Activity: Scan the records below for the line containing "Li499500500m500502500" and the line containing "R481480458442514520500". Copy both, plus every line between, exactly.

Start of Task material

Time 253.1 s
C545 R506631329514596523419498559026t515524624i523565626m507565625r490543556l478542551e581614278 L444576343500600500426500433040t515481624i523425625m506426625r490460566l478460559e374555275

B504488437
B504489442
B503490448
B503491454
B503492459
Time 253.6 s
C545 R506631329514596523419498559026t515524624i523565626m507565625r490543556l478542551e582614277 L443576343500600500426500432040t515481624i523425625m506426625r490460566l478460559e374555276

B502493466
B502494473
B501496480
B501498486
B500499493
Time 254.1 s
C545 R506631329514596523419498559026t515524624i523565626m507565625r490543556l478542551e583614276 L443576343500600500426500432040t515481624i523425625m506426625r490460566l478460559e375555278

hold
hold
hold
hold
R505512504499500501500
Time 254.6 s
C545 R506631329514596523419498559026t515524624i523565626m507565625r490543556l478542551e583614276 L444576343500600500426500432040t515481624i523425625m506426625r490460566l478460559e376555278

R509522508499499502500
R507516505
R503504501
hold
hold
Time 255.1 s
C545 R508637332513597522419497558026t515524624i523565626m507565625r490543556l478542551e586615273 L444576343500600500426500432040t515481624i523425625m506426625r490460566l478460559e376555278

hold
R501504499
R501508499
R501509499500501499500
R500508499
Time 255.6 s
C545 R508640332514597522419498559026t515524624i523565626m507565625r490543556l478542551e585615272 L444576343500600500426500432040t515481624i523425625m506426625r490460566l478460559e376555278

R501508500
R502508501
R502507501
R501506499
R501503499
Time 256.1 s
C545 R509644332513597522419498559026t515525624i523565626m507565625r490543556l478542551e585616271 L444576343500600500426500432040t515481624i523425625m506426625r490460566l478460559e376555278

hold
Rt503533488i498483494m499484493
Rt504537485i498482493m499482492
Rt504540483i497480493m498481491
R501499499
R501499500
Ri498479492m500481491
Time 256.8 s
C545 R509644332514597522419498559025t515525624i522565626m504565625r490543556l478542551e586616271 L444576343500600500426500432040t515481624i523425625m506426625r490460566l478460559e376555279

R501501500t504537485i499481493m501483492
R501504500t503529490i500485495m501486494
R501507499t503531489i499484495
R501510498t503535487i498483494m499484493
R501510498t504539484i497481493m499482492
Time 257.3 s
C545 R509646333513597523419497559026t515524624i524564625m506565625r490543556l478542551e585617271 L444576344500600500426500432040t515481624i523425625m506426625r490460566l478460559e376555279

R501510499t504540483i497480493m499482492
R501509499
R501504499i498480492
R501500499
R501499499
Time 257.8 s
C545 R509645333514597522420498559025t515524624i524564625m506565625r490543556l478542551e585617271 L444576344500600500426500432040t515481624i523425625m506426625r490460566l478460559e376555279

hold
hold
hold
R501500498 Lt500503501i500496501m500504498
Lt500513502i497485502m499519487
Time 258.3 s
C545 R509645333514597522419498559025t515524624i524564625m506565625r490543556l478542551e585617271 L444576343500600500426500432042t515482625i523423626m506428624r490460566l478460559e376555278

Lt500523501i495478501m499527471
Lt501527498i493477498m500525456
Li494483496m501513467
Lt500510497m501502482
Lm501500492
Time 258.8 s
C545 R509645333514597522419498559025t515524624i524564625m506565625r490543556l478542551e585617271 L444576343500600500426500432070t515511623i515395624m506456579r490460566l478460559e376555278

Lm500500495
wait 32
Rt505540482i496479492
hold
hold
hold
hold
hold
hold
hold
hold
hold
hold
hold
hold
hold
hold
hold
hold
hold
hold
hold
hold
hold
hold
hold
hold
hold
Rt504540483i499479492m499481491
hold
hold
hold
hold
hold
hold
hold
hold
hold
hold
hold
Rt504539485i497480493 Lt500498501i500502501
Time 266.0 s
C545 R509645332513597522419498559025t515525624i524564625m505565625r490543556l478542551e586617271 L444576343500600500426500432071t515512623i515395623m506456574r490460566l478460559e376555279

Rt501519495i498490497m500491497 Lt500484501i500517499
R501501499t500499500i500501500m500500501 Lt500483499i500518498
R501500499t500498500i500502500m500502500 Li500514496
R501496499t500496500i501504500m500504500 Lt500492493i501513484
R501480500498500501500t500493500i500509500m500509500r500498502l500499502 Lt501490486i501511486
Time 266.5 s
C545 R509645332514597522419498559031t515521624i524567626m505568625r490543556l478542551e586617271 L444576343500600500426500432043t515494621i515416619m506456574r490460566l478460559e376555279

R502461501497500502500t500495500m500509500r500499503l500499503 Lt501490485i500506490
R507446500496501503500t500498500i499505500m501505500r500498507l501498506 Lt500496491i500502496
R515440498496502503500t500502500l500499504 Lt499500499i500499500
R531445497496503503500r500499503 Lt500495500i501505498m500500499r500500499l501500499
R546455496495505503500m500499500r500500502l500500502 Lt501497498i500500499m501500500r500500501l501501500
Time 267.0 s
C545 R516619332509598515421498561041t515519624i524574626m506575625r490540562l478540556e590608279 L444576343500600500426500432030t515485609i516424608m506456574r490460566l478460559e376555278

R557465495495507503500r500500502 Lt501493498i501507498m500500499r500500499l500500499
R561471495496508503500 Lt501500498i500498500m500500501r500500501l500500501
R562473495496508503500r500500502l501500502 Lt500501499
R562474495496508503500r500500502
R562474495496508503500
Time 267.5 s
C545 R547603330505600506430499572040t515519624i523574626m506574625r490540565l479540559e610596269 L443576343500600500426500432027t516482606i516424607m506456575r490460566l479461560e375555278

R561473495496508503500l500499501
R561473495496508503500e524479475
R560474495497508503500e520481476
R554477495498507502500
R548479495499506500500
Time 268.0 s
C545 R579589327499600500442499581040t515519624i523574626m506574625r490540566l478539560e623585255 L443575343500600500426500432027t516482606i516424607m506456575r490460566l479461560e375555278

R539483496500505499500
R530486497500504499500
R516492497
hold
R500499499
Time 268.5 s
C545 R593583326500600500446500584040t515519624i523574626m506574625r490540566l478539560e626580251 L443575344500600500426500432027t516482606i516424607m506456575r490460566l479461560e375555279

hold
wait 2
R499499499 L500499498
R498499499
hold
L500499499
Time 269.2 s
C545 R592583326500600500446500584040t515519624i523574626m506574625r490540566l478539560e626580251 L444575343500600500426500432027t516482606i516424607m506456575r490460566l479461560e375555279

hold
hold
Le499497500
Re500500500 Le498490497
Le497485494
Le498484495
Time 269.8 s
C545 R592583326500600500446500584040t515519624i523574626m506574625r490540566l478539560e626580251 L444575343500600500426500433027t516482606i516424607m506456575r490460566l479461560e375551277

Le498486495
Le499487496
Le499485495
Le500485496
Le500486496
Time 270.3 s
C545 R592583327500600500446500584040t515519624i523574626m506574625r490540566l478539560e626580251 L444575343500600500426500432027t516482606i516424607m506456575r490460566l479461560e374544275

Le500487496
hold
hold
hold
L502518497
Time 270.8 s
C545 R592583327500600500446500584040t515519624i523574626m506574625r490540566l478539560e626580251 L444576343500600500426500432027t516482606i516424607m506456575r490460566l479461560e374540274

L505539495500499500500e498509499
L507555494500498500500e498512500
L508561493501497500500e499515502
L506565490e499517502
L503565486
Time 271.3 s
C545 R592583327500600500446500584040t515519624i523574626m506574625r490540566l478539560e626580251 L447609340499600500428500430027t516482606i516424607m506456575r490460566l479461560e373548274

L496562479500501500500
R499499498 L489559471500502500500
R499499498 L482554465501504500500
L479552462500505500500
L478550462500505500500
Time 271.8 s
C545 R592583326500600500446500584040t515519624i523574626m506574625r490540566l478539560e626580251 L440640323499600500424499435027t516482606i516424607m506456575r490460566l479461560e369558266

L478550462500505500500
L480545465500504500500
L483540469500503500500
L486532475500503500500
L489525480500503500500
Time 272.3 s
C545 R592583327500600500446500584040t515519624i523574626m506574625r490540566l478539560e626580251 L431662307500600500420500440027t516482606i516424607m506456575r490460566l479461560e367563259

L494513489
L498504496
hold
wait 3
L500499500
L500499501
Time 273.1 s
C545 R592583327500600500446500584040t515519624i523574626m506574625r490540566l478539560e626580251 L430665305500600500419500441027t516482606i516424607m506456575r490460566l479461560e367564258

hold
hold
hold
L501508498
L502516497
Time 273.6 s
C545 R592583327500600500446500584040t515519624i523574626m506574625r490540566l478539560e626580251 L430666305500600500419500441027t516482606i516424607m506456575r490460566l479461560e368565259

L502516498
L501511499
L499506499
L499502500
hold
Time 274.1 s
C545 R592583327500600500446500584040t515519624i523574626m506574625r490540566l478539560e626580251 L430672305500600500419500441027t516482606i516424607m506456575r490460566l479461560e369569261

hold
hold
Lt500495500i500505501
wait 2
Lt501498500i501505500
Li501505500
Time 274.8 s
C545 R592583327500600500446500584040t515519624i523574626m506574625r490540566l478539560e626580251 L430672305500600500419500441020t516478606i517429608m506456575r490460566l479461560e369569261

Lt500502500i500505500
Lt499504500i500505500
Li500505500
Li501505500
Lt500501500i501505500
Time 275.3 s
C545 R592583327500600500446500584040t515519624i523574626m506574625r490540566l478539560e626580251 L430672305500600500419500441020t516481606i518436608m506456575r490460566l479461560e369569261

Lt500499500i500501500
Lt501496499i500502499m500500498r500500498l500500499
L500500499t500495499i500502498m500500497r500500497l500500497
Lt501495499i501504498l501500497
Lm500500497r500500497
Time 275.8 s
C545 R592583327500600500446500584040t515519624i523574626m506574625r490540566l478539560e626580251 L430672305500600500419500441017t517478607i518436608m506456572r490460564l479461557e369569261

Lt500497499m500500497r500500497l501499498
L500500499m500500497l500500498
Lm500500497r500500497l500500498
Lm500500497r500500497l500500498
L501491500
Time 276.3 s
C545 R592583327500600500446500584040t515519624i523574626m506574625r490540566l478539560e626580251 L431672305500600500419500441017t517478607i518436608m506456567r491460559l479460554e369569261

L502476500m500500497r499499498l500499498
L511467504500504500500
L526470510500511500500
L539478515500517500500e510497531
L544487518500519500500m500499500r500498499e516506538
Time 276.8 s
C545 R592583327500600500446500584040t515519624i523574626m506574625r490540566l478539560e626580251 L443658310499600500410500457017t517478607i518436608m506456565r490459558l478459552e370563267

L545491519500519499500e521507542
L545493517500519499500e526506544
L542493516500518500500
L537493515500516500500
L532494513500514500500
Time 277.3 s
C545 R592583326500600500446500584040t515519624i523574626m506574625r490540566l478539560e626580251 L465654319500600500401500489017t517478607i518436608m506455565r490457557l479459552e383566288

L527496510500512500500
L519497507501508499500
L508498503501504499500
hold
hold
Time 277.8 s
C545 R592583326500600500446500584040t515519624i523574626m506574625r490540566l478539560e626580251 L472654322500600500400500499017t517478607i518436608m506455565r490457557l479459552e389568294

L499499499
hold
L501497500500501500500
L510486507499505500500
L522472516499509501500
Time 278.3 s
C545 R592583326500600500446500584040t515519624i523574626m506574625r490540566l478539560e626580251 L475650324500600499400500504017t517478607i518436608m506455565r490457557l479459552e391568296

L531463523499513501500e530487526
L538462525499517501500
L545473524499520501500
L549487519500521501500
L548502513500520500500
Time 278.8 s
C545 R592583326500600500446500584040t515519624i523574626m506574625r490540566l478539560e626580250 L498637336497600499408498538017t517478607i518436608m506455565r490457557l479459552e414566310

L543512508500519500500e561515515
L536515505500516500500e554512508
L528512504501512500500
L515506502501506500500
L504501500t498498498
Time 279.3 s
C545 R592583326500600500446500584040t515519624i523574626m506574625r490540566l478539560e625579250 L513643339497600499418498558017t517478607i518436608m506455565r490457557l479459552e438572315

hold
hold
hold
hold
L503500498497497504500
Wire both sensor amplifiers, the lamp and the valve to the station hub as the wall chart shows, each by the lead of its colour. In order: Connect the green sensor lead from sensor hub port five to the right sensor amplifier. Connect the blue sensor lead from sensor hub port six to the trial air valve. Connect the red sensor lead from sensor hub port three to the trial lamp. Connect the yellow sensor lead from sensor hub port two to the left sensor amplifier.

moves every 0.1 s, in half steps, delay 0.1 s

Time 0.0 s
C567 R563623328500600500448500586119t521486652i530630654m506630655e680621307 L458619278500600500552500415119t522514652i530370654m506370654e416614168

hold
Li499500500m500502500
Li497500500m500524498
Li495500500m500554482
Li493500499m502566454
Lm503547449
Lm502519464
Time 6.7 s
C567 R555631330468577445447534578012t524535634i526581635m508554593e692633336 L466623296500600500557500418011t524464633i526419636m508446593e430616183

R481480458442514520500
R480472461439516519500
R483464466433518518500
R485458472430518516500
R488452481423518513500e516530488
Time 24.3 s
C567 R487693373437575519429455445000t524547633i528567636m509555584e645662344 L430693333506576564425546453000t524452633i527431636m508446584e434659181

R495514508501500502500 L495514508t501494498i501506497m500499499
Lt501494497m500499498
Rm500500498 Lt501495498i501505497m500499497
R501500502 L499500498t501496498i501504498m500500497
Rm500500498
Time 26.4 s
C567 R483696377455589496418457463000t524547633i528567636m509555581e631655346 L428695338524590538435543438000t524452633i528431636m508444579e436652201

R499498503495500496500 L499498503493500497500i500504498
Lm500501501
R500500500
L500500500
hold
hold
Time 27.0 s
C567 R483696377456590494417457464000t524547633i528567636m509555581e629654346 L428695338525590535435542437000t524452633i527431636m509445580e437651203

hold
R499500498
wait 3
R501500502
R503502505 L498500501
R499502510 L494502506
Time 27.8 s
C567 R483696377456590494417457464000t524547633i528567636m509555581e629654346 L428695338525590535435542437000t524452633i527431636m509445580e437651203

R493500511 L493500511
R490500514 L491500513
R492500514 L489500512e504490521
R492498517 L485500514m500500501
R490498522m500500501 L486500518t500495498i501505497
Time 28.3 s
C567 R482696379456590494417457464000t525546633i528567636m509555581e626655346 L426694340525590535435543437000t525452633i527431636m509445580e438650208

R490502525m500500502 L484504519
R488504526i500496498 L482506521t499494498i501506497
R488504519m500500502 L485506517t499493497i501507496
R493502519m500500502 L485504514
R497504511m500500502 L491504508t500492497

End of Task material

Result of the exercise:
Li499500500m500502500
Li497500500m500524498
Li495500500m500554482
Li493500499m502566454
Lm503547449
Lm502519464
Time 6.7 s
C567 R555631330468577445447534578012t524535634i526581635m508554593e692633336 L466623296500600500557500418011t524464633i526419636m508446593e430616183

R481480458442514520500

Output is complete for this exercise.